Supply Aggregation: access to 600+ airlines across (GDS, NDC, direct-connect), 2m+ hotels (across OTAs/GDS/direct-connect), 40+ rail partnerships, 40+ car rental, and 45+ black car providers. Direct + API inventory is increasingly strategic for TMCs as NDC proliferates. And as there’s is the potential for MCP or even further direct access methods for inventory and booking, it places Navan in a superior competitive position to legacy competitors.
Payments Fabric: Connections to major networks and 200+ banks with multiple issuers and it’s own corporate cards through both American Express and BrexPay for individual bookings.
Why it Matters: Navan has built the anti-GDS architecture by in aggregate broadly plugging in direct content where it exists and providing one system of record to both traveler and finance department. By enabling everything in one place it raises on-platform share, improves policy compliance, and boosts usage yield. Navan is doing to legacy TMCs what Brex and Ramp have been doing to Amex and Concur. It’s cloud native and AI-enabled disruption of a sleepy legacy business.
Unified Travel + Expense + Payments (with Flexible Pricing)
From a customer perspective, Navan makes the majority of their money through usage-based pricing. 90% of revenue is usage-based (supplier commissions, per-trip fees, payment economics) vs 10% traditional SaaS fees.
Expense automation reduces tons of pain points. While Ramp or Brex do a great job, they’re a software layer on top. With Navan the policy is enforced at booking and the point of purchase with virtual cards so that expense report dissolves into automated reconciliation. For companies not ready to switch payment providers, Navan Connect pulls 3P card rails into the same controls.
Personal Travel Benefits: An underappreciated fly-wheel is that Navan also has personal travel enablement that helps lock in customers. A SDR at a company utilizing Navan can also book their vacation or personal travel and benefit from all of the same support, pricing, and rewards that the platform enables.

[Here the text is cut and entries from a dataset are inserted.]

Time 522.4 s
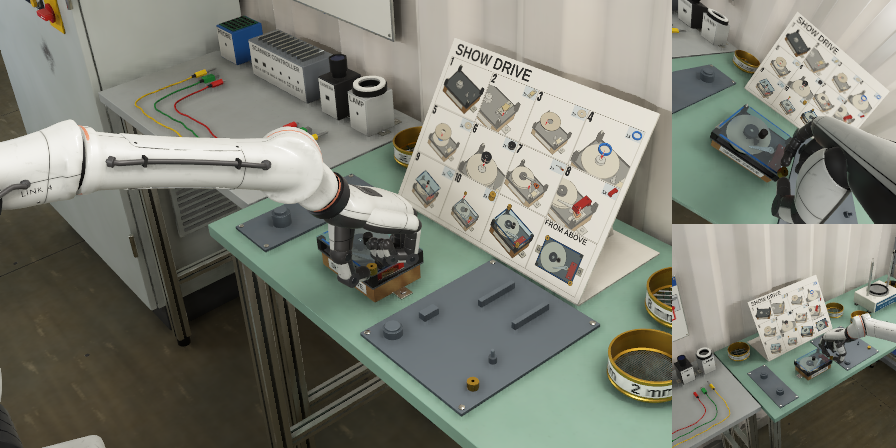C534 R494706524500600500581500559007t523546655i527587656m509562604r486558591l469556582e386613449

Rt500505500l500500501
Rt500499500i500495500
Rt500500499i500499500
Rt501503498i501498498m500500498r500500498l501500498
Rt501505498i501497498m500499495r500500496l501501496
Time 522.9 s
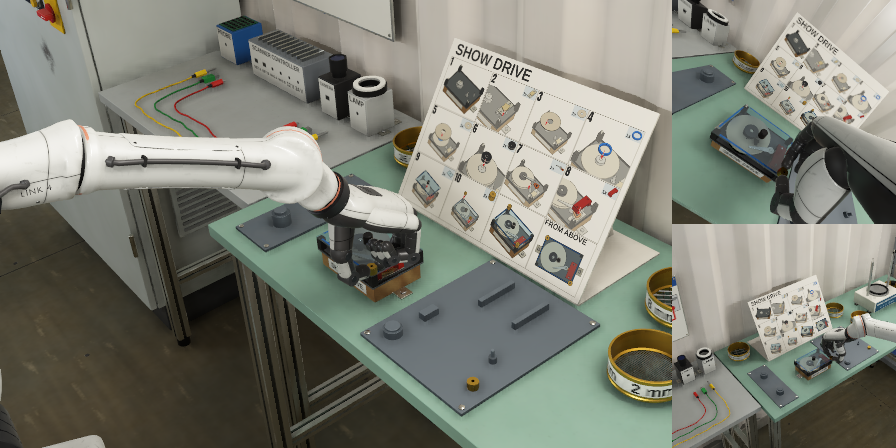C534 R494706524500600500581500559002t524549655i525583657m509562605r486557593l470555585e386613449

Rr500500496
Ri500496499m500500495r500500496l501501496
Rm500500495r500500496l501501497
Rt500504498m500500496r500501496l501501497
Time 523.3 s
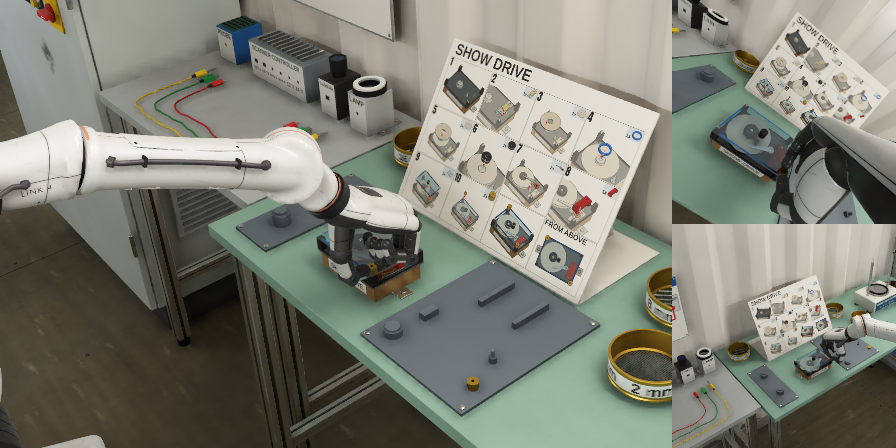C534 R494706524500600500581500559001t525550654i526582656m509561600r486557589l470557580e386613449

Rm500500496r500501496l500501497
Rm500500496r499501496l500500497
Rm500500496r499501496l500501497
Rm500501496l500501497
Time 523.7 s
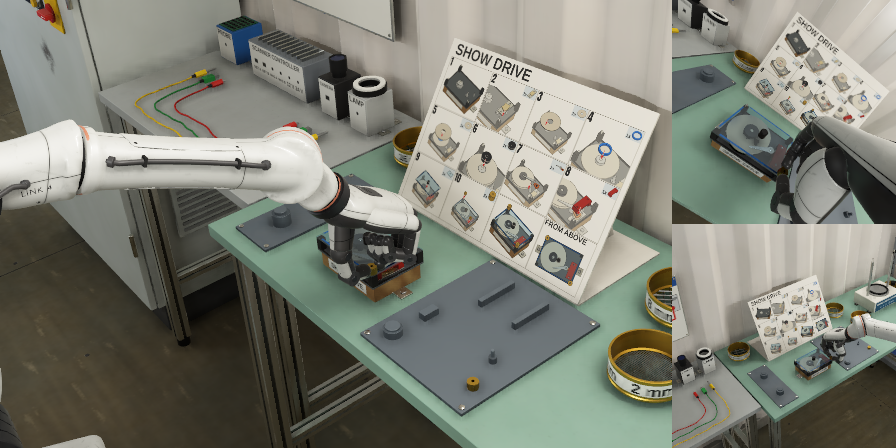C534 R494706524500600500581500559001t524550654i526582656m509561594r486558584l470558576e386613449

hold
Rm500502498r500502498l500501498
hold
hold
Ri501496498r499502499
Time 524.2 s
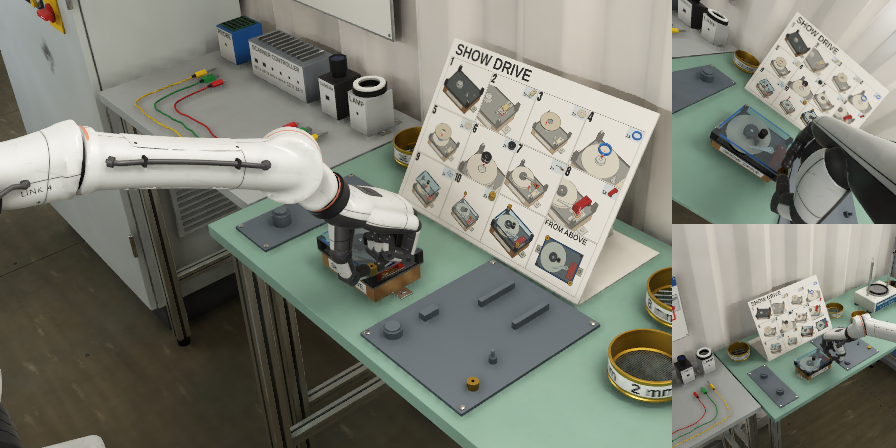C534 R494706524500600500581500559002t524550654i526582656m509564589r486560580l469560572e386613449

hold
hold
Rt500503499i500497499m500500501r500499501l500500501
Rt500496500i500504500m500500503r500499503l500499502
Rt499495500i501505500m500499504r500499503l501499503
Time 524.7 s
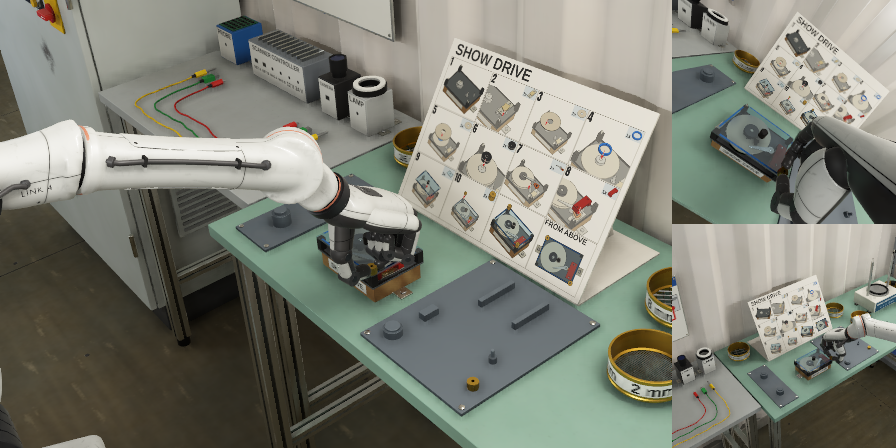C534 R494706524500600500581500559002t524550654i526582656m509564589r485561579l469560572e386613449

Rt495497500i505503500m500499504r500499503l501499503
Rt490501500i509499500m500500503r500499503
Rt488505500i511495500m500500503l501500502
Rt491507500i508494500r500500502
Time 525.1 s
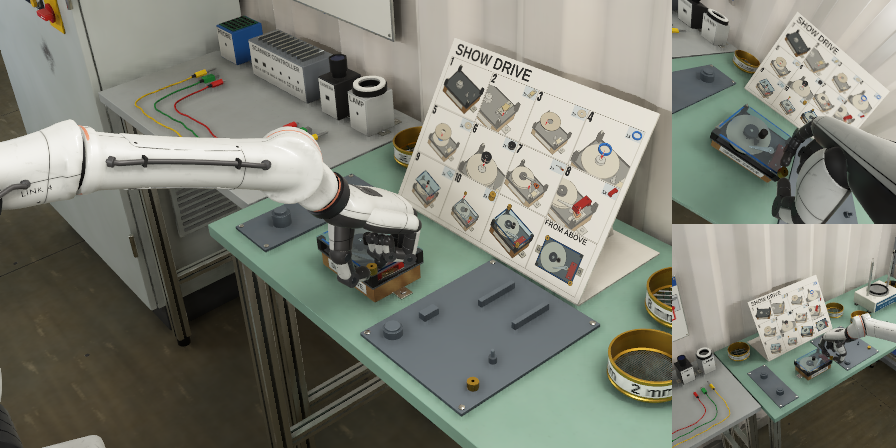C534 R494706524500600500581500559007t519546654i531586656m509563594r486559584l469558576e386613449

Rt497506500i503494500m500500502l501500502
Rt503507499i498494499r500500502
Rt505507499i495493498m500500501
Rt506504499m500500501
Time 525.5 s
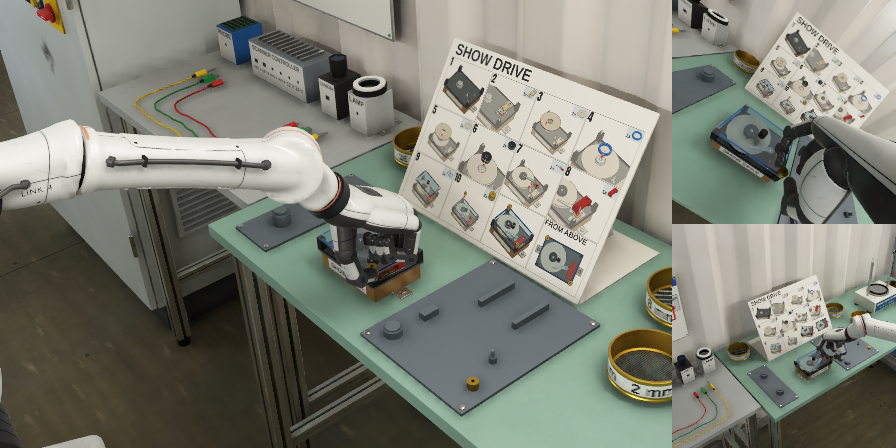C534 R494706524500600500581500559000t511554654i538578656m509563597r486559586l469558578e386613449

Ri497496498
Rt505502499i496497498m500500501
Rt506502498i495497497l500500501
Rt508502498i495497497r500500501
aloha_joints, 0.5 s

If you get a great experience for your corporate travel, and you use it for your personal travel as well it creates significant lock-in for customer behavior.
Why it Matters: This is the core flywheel, Navan lands with travel, expands to payments and expense, drives up NRR and card spend, and lifts margins as software and AI replace manual workflows. Most importantly this helps Navan continue to penetrate the 65% of business travel that is unmanaged. That’s a much more significant TAM than merely competing for displacement of legacy TMC providers.
The IPO and History
Navan (formerly TripActions) has been around since 2015 but really started scaling into 2019 and then into the pandemic. They raised their last big round in 2022 at $9.2B. Reuters and word on the street is a valuation somewhere around $8B which although is a down-round IPO represents a more grounded reality.
An $8B IPO for Navan would be somewhere around 1x EV / GBV which in the context of OTAs or internet marketplaces like Uber, Lyft, or Doordash is somewhere in the zone.
That’s a significant premium to where Amex GBT is trading today (somewhere around 0.2x EV / GBV), but Amex GBT is legacy, maxxing out on margins, and isn’t growing (consensus top-line growth for this year is 2.5% and is 4.6% for next year).
The big question for Navan is whether it gets treated like a Ramp, Brex, or software company that can trade at a 8-10x EV / Revenue multiple and 35-40x EV / EBITDA or whether it trades more in-line with traditional TMCs that trade at 2x EV / Revenue and 8-10x EV / EBITDA. The answer is that we’ll see as the IPO roadshow progresses and it prices sometime in mid-October.